How LinkedIn's founder got started

Reid Hoffman talks about his path from academia to social media.
(Fortune Magazine) — My dad wouldn’t let me have a computer because he didn’t think it was relevant. I was in college before I actually got one. I think if he knew then what he knows now, I would have had one much earlier.
But I’ve always had an interest in how we improve people’s ecosystems — whether it’s civics or education or economics. When I was an undergrad at Stanford, I thought the way to do that was to be an academic. Then I saw that wasn’t the right way, because you become a scholar and publish in an area where only, like, 50 people will read it.
Find ways to reach people.
How do you change lives for millions of people? At Oxford [as a graduate student in philosophy] I decided software entrepreneurship was the way.

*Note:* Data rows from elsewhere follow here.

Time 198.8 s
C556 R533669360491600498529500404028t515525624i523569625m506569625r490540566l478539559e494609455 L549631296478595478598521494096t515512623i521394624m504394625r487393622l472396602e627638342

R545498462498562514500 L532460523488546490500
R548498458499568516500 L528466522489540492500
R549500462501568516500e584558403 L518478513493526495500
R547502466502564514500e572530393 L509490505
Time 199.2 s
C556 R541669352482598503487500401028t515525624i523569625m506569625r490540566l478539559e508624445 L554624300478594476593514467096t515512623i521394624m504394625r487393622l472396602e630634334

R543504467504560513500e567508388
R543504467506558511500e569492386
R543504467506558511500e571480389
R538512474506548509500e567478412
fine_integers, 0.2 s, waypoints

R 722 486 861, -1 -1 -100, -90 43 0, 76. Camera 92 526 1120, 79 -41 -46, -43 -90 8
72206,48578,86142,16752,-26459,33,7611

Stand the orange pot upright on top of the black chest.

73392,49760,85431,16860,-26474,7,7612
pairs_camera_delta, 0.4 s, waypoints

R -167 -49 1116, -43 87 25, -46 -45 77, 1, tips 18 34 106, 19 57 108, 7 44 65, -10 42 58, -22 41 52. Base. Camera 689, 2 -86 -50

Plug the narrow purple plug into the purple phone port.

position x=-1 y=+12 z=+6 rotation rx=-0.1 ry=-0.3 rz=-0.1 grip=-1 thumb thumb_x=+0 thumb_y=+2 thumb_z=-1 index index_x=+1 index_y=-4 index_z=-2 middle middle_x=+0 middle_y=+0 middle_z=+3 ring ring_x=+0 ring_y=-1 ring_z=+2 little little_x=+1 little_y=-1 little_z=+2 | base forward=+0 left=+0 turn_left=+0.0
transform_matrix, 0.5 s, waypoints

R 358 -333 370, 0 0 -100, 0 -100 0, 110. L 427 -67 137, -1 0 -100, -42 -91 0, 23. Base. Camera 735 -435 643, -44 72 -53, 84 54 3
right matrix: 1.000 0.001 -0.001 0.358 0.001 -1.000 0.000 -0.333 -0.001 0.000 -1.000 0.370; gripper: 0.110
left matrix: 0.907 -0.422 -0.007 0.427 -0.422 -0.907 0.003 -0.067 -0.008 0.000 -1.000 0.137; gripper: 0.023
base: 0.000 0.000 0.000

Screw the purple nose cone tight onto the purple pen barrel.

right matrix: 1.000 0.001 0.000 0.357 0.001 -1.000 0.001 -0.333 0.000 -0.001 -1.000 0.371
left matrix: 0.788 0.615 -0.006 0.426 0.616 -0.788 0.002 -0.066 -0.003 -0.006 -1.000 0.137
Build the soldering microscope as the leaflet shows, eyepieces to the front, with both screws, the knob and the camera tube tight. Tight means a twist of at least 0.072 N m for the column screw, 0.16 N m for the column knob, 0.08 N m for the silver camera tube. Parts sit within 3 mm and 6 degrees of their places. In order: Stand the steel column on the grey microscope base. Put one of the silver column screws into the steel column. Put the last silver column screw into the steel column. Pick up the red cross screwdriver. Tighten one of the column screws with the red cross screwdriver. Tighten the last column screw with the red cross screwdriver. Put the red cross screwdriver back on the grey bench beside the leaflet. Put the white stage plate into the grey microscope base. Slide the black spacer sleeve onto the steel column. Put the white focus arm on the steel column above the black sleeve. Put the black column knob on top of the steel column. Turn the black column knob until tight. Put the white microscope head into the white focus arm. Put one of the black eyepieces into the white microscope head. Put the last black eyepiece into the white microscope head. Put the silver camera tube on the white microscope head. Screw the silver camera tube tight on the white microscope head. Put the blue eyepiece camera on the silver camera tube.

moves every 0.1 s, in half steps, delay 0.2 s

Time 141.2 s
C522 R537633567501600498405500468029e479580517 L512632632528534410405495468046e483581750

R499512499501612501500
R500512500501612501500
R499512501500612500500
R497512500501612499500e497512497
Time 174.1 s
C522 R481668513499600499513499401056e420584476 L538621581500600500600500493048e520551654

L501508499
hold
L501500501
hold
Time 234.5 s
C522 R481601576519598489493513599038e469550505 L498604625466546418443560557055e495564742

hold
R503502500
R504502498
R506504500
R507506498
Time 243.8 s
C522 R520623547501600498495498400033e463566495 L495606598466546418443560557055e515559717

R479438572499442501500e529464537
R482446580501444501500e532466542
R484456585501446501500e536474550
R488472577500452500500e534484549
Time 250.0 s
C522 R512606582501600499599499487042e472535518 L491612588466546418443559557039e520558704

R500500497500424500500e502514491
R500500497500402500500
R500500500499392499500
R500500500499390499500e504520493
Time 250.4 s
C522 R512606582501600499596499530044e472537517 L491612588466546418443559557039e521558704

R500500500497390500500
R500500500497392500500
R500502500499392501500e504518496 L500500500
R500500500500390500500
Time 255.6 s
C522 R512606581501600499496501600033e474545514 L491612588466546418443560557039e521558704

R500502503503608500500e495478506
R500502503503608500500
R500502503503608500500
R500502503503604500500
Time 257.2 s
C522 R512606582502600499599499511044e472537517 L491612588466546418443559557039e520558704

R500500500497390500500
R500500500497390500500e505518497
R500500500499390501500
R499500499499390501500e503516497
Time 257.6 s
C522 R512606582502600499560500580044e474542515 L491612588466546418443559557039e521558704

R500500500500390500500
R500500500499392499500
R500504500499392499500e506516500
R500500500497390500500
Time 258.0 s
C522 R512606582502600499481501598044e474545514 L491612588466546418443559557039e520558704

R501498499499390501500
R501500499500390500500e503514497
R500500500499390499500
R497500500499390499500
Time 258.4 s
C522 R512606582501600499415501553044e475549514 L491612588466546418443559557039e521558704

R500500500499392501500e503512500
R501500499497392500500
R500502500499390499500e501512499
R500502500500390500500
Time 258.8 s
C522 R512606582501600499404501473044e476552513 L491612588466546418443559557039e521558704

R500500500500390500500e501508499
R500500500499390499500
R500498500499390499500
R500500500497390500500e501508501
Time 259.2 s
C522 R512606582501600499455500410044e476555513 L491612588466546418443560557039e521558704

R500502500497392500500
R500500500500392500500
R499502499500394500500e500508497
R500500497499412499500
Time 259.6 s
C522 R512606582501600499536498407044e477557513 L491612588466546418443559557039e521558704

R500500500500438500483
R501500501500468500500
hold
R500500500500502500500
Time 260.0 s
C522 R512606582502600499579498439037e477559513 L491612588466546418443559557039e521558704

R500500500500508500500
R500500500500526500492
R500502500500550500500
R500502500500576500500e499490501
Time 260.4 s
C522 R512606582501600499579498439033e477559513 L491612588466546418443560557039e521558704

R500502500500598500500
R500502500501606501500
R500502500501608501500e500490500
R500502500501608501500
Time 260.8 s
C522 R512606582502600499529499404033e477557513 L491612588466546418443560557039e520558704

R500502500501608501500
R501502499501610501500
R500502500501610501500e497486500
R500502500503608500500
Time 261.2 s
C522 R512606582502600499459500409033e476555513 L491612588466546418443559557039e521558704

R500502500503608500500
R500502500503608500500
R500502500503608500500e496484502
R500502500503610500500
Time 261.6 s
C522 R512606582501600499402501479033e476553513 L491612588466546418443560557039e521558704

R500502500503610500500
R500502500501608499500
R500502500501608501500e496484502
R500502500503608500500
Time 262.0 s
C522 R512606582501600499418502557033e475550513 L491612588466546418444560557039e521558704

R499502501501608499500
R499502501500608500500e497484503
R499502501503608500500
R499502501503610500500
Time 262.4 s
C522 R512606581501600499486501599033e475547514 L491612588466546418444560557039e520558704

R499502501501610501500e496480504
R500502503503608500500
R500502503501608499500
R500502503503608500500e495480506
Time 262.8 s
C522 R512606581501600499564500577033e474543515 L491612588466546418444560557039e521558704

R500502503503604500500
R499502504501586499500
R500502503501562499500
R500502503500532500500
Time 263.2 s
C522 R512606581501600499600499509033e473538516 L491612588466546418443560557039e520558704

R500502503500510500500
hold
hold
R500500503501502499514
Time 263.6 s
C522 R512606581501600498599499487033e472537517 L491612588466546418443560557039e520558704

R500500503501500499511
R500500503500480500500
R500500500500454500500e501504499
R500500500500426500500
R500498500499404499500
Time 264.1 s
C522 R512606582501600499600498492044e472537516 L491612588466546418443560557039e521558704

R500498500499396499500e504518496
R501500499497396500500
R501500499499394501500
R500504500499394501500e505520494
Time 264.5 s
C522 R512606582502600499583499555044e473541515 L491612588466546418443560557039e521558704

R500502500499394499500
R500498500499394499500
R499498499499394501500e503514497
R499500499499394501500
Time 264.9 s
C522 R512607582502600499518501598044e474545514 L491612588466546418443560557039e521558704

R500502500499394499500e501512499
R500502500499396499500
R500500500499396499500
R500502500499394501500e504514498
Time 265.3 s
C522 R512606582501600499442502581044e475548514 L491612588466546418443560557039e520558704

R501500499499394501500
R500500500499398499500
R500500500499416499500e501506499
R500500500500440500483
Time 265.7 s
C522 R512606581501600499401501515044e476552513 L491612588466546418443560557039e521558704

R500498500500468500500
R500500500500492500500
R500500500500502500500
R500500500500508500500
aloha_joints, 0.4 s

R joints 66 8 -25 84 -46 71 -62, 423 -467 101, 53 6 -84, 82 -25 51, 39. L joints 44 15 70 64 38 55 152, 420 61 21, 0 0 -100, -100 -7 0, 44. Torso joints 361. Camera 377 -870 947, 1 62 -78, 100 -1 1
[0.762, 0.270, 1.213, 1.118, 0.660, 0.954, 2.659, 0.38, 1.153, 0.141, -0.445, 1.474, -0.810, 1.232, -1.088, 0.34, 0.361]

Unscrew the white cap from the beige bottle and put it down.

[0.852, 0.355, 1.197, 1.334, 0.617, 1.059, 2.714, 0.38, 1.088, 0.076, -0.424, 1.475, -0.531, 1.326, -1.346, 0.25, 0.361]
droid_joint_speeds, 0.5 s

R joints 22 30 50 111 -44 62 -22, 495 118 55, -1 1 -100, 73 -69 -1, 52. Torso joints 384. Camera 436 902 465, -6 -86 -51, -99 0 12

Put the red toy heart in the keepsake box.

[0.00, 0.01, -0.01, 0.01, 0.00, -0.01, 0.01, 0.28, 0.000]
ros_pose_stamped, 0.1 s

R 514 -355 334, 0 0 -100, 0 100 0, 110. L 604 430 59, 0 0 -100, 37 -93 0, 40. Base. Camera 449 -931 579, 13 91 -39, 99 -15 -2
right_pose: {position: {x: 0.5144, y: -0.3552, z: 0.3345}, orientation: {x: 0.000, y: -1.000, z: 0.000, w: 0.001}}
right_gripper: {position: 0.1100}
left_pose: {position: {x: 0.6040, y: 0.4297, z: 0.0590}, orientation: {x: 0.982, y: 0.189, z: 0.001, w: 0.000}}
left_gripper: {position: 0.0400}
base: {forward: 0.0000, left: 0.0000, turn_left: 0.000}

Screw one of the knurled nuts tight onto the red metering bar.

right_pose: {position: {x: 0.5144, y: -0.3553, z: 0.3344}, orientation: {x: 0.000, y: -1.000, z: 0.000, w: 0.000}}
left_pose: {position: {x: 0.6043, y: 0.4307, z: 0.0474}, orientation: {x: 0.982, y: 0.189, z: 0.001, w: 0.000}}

I came back to Silicon Valley and worked for Apple and then Fujitsu before starting Socialnet, an early social-networking site. After a while I didn’t agree with the direction it was going, so I talked to Peter [Thiel, co-founder of PayPal], whom I knew from Stanford. He said, “Come join us. Help us at PayPal.”

Improve users’ lives.
What I realized before PayPal was sold was that there was going to be a confluence of two forces.
One was how the world of work is changing — every individual is now somewhat entrepreneurial. They’re getting the next gig themselves.
The other was the Internet, which could empower all these individuals to establish profiles online so that people can find them. You’d be able to use your network to get access to people to better chart your path.
I started LinkedIn because changing people’s professional lives is a massive transformation. In 2003 we got financing from Sequoia Capital, and we started to get more and more people into our service. Everyone began to realize the value. That’s when I was, like, “This could work.”
Secrets of my success
• It’s okay to be brief
When people ask me about work/life balance, I just laugh. But I try to be time-efficient by scheduling meetings in appropriate increments –15 minutes or less sometimes. I’ve also tried to build a culture that understands writing brief e-mails is not emotional coldness.
• Be willing to change course
Entrepreneurs tend to believe, “I’ve got my idea, I’ll go until I die.” But I advise them to take seriously the questions about whether their [business] plan is irredeemably flawed and whether they need to change what they’re doing. Be diligent about failing fast so that you don’t spend five years doing something that’s just going to fail.
• Don’t be a perfectionist
I frequently tell Internet entrepreneurs, “If you’re not somewhat embarrassed by your 1.0 product launch, then you’ve released too late.” There’s value in launching early, getting engaged with customers, and learning from them. That can direct your progress.